The elements of 'contract-based programming' – assertions of program properties that are part of the source text – have been available in some programming languages for many years but have only recently moved into the mainstream of software development. The latest version of the Ada language standard, Ada 2012, has added contract-based programming features that can be verified either dynamically with run-time checks, or statically through formal analysis tools. Both approaches help make programs more reliable by preventing errors from getting into production code.

Contracts for business
In everyday life a service or a product typically comes with a contract or warranty: an agreement in which one party promises to supply the service or product for the benefit of some other party.
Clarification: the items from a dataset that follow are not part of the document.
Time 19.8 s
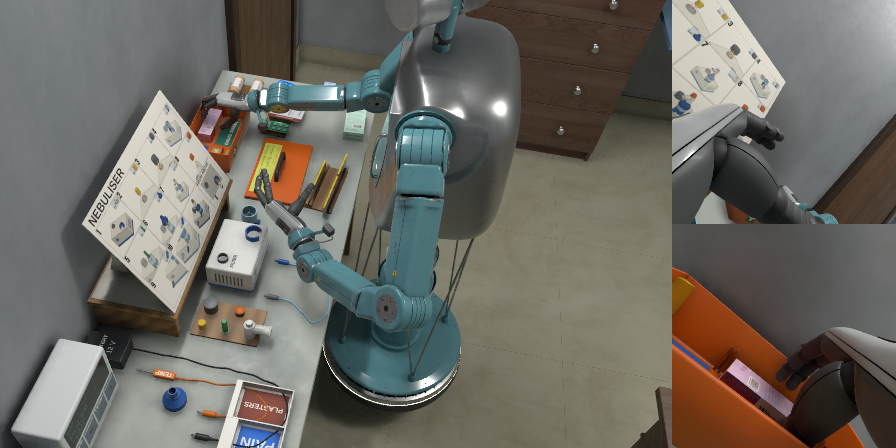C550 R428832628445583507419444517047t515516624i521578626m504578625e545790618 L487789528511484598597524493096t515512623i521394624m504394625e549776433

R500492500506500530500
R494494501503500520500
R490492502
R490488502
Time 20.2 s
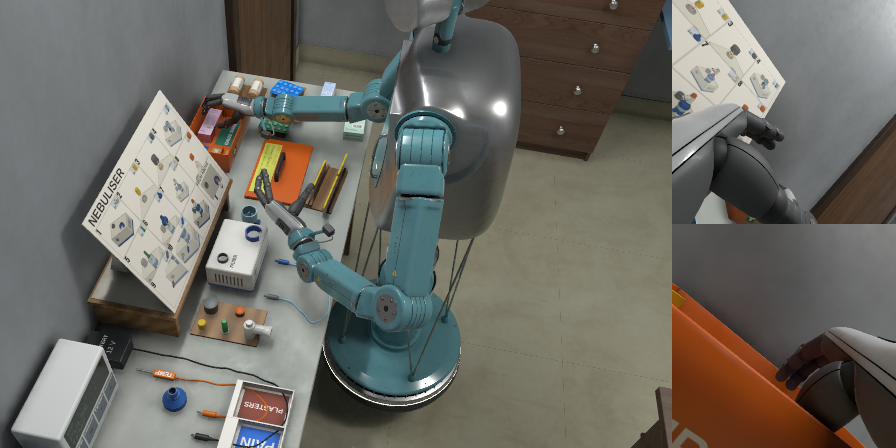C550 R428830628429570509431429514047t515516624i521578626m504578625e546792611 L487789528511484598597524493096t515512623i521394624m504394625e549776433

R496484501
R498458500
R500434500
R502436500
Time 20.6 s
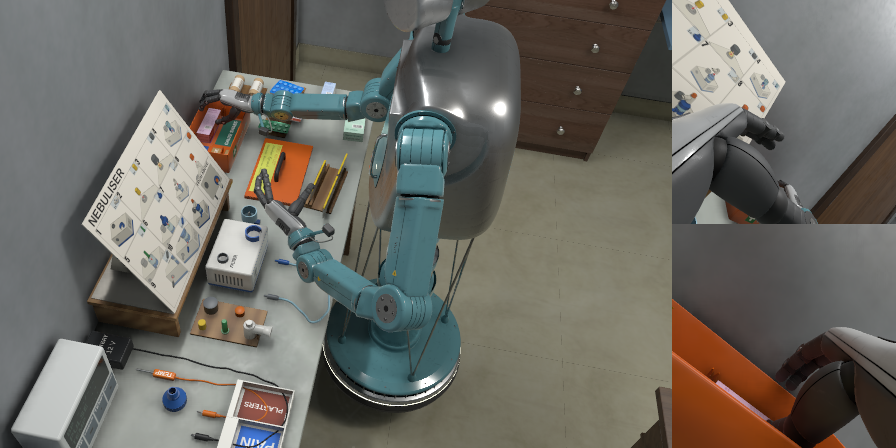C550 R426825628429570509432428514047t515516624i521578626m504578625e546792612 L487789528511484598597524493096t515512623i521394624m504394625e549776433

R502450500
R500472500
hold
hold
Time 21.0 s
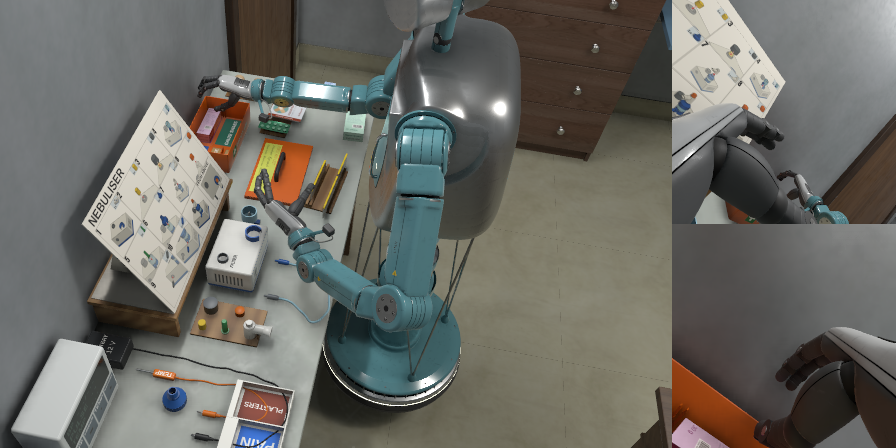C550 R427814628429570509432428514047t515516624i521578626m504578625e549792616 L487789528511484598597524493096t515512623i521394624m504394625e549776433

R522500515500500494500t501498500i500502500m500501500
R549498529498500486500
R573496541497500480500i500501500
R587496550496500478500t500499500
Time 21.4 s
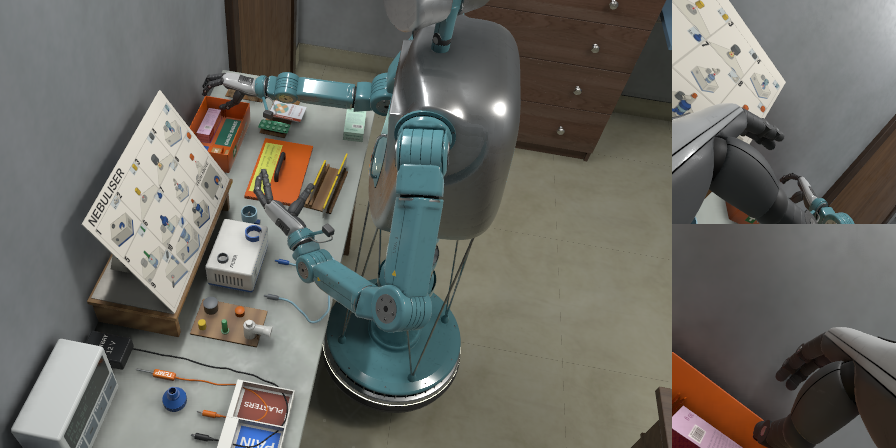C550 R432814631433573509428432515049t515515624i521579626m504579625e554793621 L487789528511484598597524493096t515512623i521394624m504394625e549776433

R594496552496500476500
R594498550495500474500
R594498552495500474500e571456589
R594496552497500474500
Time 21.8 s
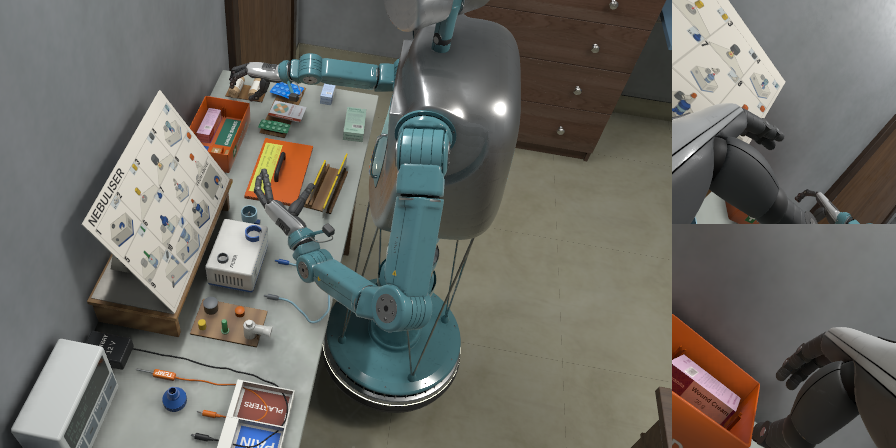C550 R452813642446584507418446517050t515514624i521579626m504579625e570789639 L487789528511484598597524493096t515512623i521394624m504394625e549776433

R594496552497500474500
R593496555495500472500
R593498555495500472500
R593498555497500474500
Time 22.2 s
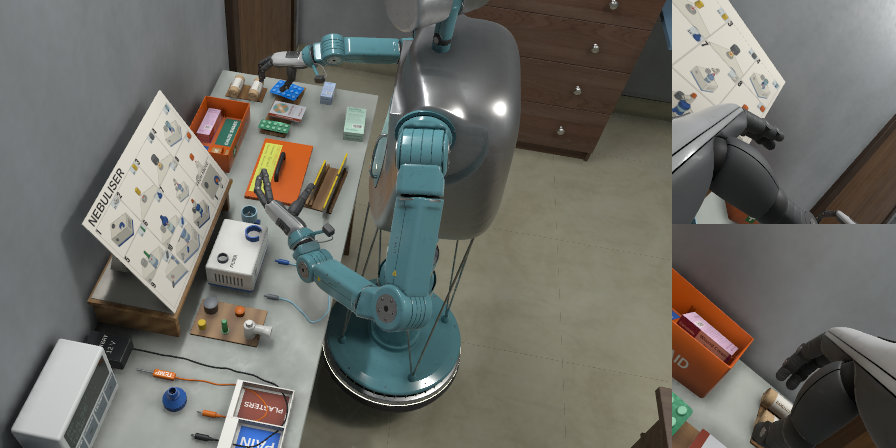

An effective contract for a service specifies two kinds of requirements:

  • A precondition that the consumer must meet in order for the service to be performed; i.e., the minimum requirements on the consumer (for example cleaning the walls before they can be painted), and
  • A postcondition that the server must meet in order for the service to be acceptable; i.e., the minimum requirements on the server (for example guaranteeing that the painted surfaces will not peel for some specified amount of time).

From a different perspective, the precondition is the maximum that the server should expect from the consumer before performing the service, and the postcondition is the maximum that the consumer should expect from the server as a result.
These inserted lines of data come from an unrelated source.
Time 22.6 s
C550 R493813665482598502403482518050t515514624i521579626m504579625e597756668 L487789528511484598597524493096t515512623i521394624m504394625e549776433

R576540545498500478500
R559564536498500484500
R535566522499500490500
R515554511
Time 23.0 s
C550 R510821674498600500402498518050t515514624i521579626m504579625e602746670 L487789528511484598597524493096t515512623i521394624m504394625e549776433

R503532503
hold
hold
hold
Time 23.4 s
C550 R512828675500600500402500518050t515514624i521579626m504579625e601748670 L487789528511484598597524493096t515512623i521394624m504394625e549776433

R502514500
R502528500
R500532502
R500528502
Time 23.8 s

A contract or warranty for a product is somewhat analogous. Viewed abstractly, a product is an object that is accessed or manipulated through services (operations) that the consumer requests/performs. A product’s contract thus includes the pre- and postconditions for the services that it provides.
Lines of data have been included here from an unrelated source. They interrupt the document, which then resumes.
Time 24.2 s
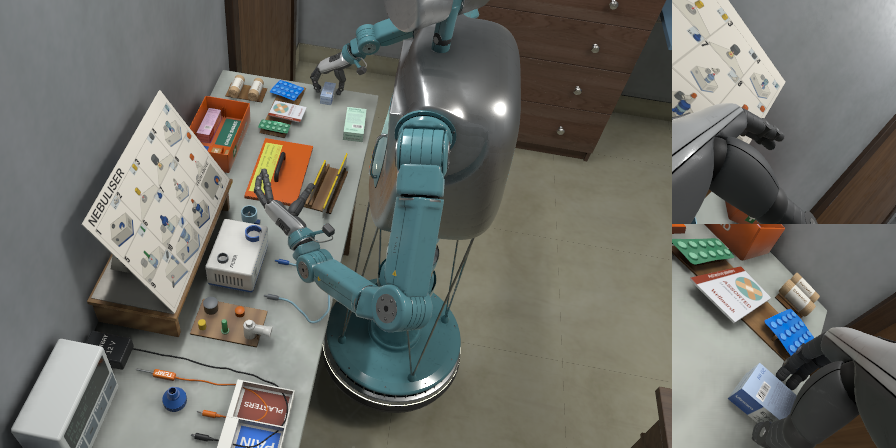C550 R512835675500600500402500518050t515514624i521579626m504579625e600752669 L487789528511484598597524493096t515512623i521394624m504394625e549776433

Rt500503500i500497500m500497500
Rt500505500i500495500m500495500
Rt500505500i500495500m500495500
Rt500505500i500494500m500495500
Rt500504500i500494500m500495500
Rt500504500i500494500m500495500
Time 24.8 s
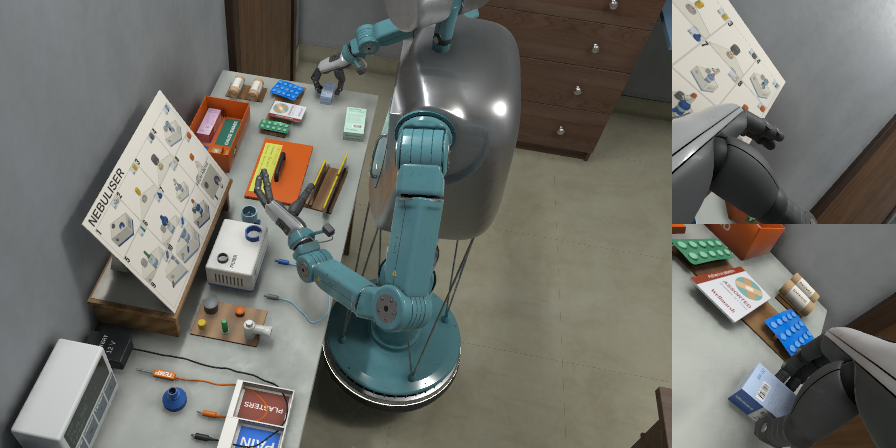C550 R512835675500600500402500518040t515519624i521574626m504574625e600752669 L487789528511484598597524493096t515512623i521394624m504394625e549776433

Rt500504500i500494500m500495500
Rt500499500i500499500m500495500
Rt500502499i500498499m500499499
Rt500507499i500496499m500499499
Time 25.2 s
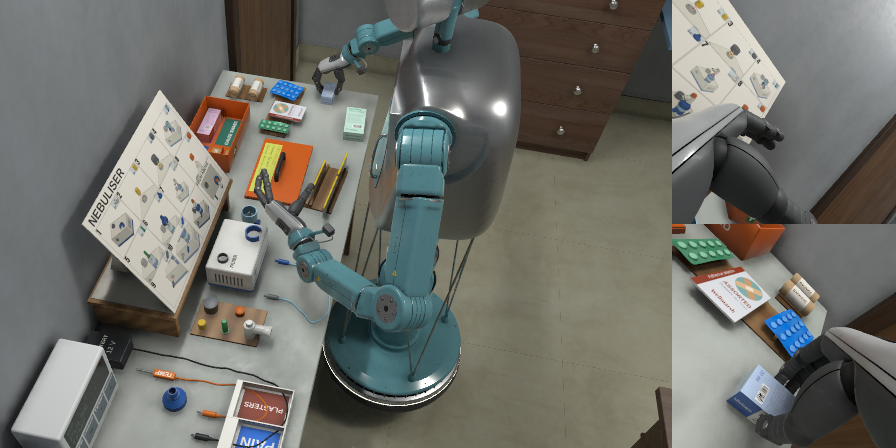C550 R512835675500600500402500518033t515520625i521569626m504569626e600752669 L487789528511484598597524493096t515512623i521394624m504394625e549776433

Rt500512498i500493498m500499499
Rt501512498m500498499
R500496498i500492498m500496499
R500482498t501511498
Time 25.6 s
But typically a product’s contract also includes disclaimers that void the warranty if the consumer misuses the product, for example by dismantling an appliance. And a contract may also specify the product’s 'steady state' condition: an invariant that must be met after any of the operations is performed.

The invariant is effectively a postcondition for each operation, to ensure that the product is in an internally consistent state, although the condition might be violated while the operation is in progress. As an example, an invariant for a toaster might be that the bread holder is either completely up or completely down. This condition is satisfied after each operation (lowering the bread, raising the bread, etc.) but is not met while the lowering or raising is in progress.

Contracts for software
As explained by Meyer in the context of the Eiffel language [1, pp. 337ff], the contract concept can be applied to software. We can look at a system’s architecture as a collection of interrelated modules, where program execution entails creating objects of various types (products) and interacting with them through operations (services). In the case of contract-based programming, the 'consumer' is a module that manipulates objects and invokes operations; a 'server' is a module that defines an object’s type or operations. The same module can play different roles at different times.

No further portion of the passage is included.